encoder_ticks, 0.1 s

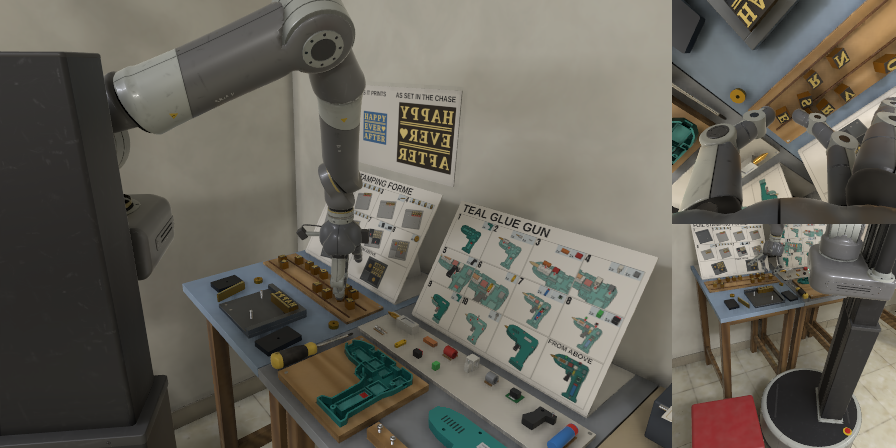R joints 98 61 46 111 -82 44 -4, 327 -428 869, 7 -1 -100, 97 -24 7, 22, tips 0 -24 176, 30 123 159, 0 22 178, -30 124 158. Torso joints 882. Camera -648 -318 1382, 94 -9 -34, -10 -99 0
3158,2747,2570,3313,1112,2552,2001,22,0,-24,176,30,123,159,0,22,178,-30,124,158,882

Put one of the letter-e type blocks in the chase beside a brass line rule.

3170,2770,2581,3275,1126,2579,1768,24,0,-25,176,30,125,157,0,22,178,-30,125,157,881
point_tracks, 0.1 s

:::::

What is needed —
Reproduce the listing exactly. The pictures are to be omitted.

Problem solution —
encoder_ticks, 0.1 s

R joints 98 61 46 111 -82 44 -4, 327 -428 869, 7 -1 -100, 97 -24 7, 22, tips 0 -24 176, 30 123 159, 0 22 178, -30 124 158. Torso joints 882. Camera -648 -318 1382, 94 -9 -34, -10 -99 0
3158,2747,2570,3313,1112,2552,2001,22,0,-24,176,30,123,159,0,22,178,-30,124,158,882

Put one of the letter-e type blocks in the chase beside a brass line rule.

3170,2770,2581,3275,1126,2579,1768,24,0,-25,176,30,125,157,0,22,178,-30,125,157,881
point_tracks, 0.1 s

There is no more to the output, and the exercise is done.